Start by asking: who holds the token, and who checks it? Then think about what the router must do when no replica qualifies — you'll find that choice forces you to explicitly trade off latency against the consistency guarantee.

Show answer

After the username write, embed the primary's LSN in the user's session cookie (a small file stored in the browser) and pass it with the profile-page read request; the router picks any replica at or beyond that LSN.
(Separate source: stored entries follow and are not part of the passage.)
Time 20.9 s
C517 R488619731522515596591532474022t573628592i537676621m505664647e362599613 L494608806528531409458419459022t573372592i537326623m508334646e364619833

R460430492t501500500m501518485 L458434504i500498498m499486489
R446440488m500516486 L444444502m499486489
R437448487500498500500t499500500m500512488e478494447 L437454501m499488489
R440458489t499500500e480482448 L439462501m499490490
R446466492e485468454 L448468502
  • The write returns LSN 9201. The session cookie is updated: { min_lsn: 9201 }. On the next request, the router polls each replica's current LSN — a cheap metadata call — and selects one that has caught up.
  • During a normal 80ms lag, all five replicas catch up well within a single page-load round-trip (~200–300ms), so the user never notices any slowdown.
  • During a 2-second spike, zero replicas qualify. You now choose: wait up to, say, 300ms then fall back to the primary (good UX, costs primary read capacity), or return stale data with a "refreshing…" UI hint (cheap, but visible glitch). Most production systems choose the primary fallback with a short timeout — the primary is already handling the write load, and one extra read per affected user is negligible.
  • But why not just always read from the primary? Because that eliminates horizontal read scalability entirely — the entire point of replicas is to absorb read traffic, and on a busy social app reads outnumber writes 100:1 or more. Falling back to the primary is a safety valve, not the default path.
  • Watch out: replica LSN metadata must itself be fresh — if replicas report their LSN lazily (e.g., every 500ms), your router may route to a replica that thinks it's caught up but isn't.